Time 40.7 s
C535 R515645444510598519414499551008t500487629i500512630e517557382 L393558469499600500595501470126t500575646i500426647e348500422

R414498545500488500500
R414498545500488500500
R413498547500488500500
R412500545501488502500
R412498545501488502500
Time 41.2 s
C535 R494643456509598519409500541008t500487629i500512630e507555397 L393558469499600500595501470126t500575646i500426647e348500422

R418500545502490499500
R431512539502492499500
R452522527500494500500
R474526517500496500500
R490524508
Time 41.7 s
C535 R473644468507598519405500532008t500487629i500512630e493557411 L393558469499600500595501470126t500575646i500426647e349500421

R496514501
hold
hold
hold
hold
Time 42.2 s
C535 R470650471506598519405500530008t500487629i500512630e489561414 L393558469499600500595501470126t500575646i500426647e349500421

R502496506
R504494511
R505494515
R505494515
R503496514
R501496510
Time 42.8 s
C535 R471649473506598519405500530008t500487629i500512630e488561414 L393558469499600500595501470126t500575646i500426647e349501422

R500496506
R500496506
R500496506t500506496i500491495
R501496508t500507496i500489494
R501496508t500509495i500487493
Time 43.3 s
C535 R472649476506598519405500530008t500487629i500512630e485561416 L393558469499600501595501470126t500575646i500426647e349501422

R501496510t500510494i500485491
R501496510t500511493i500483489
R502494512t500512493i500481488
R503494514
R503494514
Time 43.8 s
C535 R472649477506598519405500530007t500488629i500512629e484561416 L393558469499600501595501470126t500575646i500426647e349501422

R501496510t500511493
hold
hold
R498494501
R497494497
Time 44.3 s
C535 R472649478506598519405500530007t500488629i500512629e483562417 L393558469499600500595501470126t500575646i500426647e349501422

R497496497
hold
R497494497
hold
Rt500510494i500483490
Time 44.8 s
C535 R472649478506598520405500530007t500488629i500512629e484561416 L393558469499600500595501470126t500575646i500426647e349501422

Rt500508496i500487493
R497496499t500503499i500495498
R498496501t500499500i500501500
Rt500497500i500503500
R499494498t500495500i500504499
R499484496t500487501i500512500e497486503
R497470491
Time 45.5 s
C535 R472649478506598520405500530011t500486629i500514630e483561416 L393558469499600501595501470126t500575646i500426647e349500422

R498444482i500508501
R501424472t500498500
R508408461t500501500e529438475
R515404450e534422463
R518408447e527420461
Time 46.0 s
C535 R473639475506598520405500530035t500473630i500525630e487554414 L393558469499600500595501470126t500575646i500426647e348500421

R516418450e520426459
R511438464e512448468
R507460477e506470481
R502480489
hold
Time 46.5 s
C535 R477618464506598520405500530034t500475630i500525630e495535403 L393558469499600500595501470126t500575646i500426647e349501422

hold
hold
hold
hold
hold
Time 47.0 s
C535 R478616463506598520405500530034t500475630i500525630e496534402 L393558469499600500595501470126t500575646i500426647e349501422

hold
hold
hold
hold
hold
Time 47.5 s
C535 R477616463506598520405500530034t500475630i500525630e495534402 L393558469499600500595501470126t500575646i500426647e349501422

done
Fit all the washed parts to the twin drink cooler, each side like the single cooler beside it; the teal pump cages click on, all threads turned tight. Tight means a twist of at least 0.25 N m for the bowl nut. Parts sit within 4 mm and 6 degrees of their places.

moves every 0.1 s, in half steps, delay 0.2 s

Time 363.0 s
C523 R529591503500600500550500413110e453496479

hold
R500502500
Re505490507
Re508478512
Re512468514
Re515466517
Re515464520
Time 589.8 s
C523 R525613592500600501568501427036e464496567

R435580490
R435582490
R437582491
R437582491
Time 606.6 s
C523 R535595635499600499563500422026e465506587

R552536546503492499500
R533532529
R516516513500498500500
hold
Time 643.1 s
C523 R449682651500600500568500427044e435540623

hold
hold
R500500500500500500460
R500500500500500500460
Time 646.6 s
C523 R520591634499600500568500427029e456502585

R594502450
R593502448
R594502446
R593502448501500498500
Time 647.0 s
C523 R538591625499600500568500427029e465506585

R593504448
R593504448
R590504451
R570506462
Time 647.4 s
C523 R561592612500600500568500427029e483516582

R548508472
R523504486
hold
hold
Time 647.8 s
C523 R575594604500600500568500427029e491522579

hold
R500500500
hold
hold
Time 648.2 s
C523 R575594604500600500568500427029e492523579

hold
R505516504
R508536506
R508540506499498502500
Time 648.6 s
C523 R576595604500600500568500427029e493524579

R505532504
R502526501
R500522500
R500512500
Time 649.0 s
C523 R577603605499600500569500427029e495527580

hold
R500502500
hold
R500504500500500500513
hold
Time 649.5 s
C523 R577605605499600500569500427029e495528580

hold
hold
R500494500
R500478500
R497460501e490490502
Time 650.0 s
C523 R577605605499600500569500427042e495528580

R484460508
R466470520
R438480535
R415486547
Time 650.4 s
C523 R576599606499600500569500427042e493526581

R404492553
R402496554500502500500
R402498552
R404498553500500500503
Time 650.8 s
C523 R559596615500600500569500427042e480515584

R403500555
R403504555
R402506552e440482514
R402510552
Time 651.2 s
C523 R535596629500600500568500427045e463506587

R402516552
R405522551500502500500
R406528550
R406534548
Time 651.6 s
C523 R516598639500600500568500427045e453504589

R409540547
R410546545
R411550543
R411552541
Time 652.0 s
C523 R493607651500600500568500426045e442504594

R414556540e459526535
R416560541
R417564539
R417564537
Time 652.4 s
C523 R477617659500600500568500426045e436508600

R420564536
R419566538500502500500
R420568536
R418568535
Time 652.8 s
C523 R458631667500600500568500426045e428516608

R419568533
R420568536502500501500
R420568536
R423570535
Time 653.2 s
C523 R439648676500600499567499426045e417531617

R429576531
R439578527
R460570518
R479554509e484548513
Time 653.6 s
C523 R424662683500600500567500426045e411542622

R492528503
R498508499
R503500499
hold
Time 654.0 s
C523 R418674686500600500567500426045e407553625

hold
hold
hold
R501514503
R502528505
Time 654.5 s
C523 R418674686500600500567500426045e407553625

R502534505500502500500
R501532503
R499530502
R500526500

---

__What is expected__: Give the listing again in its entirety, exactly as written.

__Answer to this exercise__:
Time 40.7 s
C535 R515645444510598519414499551008t500487629i500512630e517557382 L393558469499600500595501470126t500575646i500426647e348500422

R414498545500488500500
R414498545500488500500
R413498547500488500500
R412500545501488502500
R412498545501488502500
Time 41.2 s
C535 R494643456509598519409500541008t500487629i500512630e507555397 L393558469499600500595501470126t500575646i500426647e348500422

R418500545502490499500
R431512539502492499500
R452522527500494500500
R474526517500496500500
R490524508
Time 41.7 s
C535 R473644468507598519405500532008t500487629i500512630e493557411 L393558469499600500595501470126t500575646i500426647e349500421

R496514501
hold
hold
hold
hold
Time 42.2 s
C535 R470650471506598519405500530008t500487629i500512630e489561414 L393558469499600500595501470126t500575646i500426647e349500421

R502496506
R504494511
R505494515
R505494515
R503496514
R501496510
Time 42.8 s
C535 R471649473506598519405500530008t500487629i500512630e488561414 L393558469499600500595501470126t500575646i500426647e349501422

R500496506
R500496506
R500496506t500506496i500491495
R501496508t500507496i500489494
R501496508t500509495i500487493
Time 43.3 s
C535 R472649476506598519405500530008t500487629i500512630e485561416 L393558469499600501595501470126t500575646i500426647e349501422

R501496510t500510494i500485491
R501496510t500511493i500483489
R502494512t500512493i500481488
R503494514
R503494514
Time 43.8 s
C535 R472649477506598519405500530007t500488629i500512629e484561416 L393558469499600501595501470126t500575646i500426647e349501422

R501496510t500511493
hold
hold
R498494501
R497494497
Time 44.3 s
C535 R472649478506598519405500530007t500488629i500512629e483562417 L393558469499600500595501470126t500575646i500426647e349501422

R497496497
hold
R497494497
hold
Rt500510494i500483490
Time 44.8 s
C535 R472649478506598520405500530007t500488629i500512629e484561416 L393558469499600500595501470126t500575646i500426647e349501422

Rt500508496i500487493
R497496499t500503499i500495498
R498496501t500499500i500501500
Rt500497500i500503500
R499494498t500495500i500504499
R499484496t500487501i500512500e497486503
R497470491
Time 45.5 s
C535 R472649478506598520405500530011t500486629i500514630e483561416 L393558469499600501595501470126t500575646i500426647e349500422

R498444482i500508501
R501424472t500498500
R508408461t500501500e529438475
R515404450e534422463
R518408447e527420461
Time 46.0 s
C535 R473639475506598520405500530035t500473630i500525630e487554414 L393558469499600500595501470126t500575646i500426647e348500421

R516418450e520426459
R511438464e512448468
R507460477e506470481
R502480489
hold
Time 46.5 s
C535 R477618464506598520405500530034t500475630i500525630e495535403 L393558469499600500595501470126t500575646i500426647e349501422

hold
hold
hold
hold
hold
Time 47.0 s
C535 R478616463506598520405500530034t500475630i500525630e496534402 L393558469499600500595501470126t500575646i500426647e349501422

hold
hold
hold
hold
hold
Time 47.5 s
C535 R477616463506598520405500530034t500475630i500525630e495534402 L393558469499600500595501470126t500575646i500426647e349501422

done
Fit all the washed parts to the twin drink cooler, each side like the single cooler beside it; the teal pump cages click on, all threads turned tight. Tight means a twist of at least 0.25 N m for the bowl nut. Parts sit within 4 mm and 6 degrees of their places.

moves every 0.1 s, in half steps, delay 0.2 s

Time 363.0 s
C523 R529591503500600500550500413110e453496479

hold
R500502500
Re505490507
Re508478512
Re512468514
Re515466517
Re515464520
Time 589.8 s
C523 R525613592500600501568501427036e464496567

R435580490
R435582490
R437582491
R437582491
Time 606.6 s
C523 R535595635499600499563500422026e465506587

R552536546503492499500
R533532529
R516516513500498500500
hold
Time 643.1 s
C523 R449682651500600500568500427044e435540623

hold
hold
R500500500500500500460
R500500500500500500460
Time 646.6 s
C523 R520591634499600500568500427029e456502585

R594502450
R593502448
R594502446
R593502448501500498500
Time 647.0 s
C523 R538591625499600500568500427029e465506585

R593504448
R593504448
R590504451
R570506462
Time 647.4 s
C523 R561592612500600500568500427029e483516582

R548508472
R523504486
hold
hold
Time 647.8 s
C523 R575594604500600500568500427029e491522579

hold
R500500500
hold
hold
Time 648.2 s
C523 R575594604500600500568500427029e492523579

hold
R505516504
R508536506
R508540506499498502500
Time 648.6 s
C523 R576595604500600500568500427029e493524579

R505532504
R502526501
R500522500
R500512500
Time 649.0 s
C523 R577603605499600500569500427029e495527580

hold
R500502500
hold
R500504500500500500513
hold
Time 649.5 s
C523 R577605605499600500569500427029e495528580

hold
hold
R500494500
R500478500
R497460501e490490502
Time 650.0 s
C523 R577605605499600500569500427042e495528580

R484460508
R466470520
R438480535
R415486547
Time 650.4 s
C523 R576599606499600500569500427042e493526581

R404492553
R402496554500502500500
R402498552
R404498553500500500503
Time 650.8 s
C523 R559596615500600500569500427042e480515584

R403500555
R403504555
R402506552e440482514
R402510552
Time 651.2 s
C523 R535596629500600500568500427045e463506587

R402516552
R405522551500502500500
R406528550
R406534548
Time 651.6 s
C523 R516598639500600500568500427045e453504589

R409540547
R410546545
R411550543
R411552541
Time 652.0 s
C523 R493607651500600500568500426045e442504594

R414556540e459526535
R416560541
R417564539
R417564537
Time 652.4 s
C523 R477617659500600500568500426045e436508600

R420564536
R419566538500502500500
R420568536
R418568535
Time 652.8 s
C523 R458631667500600500568500426045e428516608

R419568533
R420568536502500501500
R420568536
R423570535
Time 653.2 s
C523 R439648676500600499567499426045e417531617

R429576531
R439578527
R460570518
R479554509e484548513
Time 653.6 s
C523 R424662683500600500567500426045e411542622

R492528503
R498508499
R503500499
hold
Time 654.0 s
C523 R418674686500600500567500426045e407553625

hold
hold
hold
R501514503
R502528505
Time 654.5 s
C523 R418674686500600500567500426045e407553625

R502534505500502500500
R501532503
R499530502
R500526500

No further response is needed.